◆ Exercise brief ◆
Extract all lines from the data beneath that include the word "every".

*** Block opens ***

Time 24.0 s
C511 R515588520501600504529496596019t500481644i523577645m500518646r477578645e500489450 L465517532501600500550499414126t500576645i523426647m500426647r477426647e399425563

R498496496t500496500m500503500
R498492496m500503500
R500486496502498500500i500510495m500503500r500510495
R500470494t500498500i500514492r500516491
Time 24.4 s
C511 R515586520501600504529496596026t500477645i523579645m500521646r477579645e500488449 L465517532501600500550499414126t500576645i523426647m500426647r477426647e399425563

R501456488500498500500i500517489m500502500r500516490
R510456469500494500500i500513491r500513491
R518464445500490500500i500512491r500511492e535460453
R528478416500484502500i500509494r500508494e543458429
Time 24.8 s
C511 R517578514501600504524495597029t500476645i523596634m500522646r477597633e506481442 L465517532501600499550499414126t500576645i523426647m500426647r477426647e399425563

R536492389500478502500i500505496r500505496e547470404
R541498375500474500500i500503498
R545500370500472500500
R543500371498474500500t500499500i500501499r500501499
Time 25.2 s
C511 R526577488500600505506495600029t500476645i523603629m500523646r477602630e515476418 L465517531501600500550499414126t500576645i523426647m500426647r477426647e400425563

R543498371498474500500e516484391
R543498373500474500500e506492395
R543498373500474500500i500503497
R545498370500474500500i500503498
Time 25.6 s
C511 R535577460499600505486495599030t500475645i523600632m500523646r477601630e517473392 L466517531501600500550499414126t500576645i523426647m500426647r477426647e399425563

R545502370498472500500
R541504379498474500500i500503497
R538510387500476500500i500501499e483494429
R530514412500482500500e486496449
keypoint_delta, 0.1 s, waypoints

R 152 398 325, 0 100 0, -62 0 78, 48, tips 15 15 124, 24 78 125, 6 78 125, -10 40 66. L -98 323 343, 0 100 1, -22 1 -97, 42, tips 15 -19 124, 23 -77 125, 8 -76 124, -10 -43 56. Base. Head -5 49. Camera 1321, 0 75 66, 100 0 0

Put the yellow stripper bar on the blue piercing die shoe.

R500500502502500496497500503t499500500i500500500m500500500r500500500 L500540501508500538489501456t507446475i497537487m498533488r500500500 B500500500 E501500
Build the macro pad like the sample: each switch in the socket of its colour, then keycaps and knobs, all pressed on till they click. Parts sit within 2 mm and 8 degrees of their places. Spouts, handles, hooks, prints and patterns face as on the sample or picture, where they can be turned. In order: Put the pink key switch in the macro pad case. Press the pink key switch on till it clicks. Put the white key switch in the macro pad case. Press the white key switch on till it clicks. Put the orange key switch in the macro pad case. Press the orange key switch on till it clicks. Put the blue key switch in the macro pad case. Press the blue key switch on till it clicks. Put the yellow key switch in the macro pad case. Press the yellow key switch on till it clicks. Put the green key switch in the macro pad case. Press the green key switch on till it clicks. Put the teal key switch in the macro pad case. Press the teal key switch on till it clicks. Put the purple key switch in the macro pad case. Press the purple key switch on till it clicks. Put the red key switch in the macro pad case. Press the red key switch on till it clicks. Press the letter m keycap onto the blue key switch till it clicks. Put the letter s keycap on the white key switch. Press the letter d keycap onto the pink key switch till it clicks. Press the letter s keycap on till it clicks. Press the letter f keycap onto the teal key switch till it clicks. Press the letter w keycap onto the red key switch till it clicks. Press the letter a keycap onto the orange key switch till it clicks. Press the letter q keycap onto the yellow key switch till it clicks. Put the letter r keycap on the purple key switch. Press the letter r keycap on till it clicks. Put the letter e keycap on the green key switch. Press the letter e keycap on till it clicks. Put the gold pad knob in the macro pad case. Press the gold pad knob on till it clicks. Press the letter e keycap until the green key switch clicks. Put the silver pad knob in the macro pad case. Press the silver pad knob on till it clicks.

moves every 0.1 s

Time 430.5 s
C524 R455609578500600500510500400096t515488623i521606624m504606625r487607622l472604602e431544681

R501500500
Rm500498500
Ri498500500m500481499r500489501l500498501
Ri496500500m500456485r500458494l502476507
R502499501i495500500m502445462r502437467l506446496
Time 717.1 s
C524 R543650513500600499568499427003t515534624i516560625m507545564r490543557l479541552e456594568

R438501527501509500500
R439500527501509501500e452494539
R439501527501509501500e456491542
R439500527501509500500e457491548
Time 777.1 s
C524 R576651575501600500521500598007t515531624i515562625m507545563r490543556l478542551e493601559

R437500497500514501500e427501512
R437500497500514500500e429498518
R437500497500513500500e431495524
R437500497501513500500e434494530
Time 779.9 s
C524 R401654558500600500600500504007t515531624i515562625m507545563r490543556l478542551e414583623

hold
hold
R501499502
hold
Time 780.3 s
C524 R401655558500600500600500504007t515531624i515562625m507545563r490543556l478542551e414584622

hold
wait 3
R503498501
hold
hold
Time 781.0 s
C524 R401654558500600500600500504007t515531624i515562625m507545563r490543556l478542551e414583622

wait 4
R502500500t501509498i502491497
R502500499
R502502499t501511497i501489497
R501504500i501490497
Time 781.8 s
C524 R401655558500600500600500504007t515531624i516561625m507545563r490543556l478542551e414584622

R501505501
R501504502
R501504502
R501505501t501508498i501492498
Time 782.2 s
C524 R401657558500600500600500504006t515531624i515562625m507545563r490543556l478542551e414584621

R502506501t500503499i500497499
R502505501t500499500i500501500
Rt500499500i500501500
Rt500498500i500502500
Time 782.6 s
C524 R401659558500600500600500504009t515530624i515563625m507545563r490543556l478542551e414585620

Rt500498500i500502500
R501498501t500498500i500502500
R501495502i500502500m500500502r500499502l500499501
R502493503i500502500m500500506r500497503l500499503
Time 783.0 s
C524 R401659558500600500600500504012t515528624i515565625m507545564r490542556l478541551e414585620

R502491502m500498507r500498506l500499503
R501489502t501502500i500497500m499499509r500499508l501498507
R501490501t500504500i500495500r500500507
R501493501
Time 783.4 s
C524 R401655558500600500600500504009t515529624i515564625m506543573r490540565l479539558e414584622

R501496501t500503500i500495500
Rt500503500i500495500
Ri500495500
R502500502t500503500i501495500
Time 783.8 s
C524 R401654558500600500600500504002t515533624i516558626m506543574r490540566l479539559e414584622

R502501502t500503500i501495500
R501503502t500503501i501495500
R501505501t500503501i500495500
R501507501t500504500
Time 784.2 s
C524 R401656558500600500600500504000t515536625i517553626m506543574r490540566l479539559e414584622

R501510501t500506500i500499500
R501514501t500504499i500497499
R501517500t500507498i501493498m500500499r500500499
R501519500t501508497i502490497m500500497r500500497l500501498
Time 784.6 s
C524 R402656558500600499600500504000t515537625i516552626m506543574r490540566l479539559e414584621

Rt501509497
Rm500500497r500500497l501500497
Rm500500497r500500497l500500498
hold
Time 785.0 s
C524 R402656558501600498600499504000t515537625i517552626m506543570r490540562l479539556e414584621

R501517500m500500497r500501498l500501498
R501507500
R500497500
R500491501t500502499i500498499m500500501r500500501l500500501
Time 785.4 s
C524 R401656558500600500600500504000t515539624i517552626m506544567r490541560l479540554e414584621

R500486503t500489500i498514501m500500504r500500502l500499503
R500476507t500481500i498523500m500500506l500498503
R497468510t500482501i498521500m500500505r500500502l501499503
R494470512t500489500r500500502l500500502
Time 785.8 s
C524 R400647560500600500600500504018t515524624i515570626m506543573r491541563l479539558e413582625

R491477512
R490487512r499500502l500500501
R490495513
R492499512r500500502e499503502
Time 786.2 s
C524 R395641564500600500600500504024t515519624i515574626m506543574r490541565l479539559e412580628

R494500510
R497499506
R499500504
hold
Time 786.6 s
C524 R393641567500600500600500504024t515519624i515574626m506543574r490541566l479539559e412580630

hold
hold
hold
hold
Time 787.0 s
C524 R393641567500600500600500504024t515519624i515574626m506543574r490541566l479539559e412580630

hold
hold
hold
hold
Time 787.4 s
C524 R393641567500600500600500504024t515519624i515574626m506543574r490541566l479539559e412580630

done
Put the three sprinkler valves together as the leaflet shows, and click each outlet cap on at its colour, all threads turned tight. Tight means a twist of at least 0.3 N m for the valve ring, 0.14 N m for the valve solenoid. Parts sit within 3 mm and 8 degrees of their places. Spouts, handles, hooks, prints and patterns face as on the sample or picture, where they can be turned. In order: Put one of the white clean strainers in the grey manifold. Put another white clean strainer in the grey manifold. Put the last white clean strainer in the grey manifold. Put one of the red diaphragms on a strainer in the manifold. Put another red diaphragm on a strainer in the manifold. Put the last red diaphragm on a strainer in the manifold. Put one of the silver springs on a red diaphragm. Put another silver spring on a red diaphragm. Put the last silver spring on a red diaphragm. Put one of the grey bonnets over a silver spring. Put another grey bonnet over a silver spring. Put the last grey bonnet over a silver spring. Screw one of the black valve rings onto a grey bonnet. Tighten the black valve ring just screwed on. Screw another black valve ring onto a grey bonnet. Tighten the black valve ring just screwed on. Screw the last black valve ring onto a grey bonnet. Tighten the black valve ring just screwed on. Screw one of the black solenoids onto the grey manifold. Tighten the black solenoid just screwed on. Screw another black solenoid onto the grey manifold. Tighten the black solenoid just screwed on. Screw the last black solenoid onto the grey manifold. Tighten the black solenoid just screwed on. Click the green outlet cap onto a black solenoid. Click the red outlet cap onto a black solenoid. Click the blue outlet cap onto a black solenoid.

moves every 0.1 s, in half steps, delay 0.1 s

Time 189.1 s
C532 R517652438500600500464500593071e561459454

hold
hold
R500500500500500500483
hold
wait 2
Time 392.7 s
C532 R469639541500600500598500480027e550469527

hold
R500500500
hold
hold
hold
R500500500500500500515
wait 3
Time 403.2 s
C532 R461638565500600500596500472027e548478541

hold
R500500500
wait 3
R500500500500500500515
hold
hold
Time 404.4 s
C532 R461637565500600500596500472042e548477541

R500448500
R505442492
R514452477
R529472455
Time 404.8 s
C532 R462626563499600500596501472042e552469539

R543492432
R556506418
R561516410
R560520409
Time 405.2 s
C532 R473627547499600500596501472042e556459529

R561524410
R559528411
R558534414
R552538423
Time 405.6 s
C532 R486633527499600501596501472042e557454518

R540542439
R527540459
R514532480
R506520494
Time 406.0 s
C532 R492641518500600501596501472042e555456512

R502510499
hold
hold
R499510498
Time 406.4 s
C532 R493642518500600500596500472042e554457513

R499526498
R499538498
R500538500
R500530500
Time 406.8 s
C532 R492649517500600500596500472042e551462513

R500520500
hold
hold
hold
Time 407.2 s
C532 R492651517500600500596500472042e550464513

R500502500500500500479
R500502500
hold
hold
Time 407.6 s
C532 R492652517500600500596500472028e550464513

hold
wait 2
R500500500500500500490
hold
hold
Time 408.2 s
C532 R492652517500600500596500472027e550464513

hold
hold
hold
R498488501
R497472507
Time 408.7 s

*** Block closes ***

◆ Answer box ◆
moves every 0.1 s
moves every 0.1 s, in half steps, delay 0.1 s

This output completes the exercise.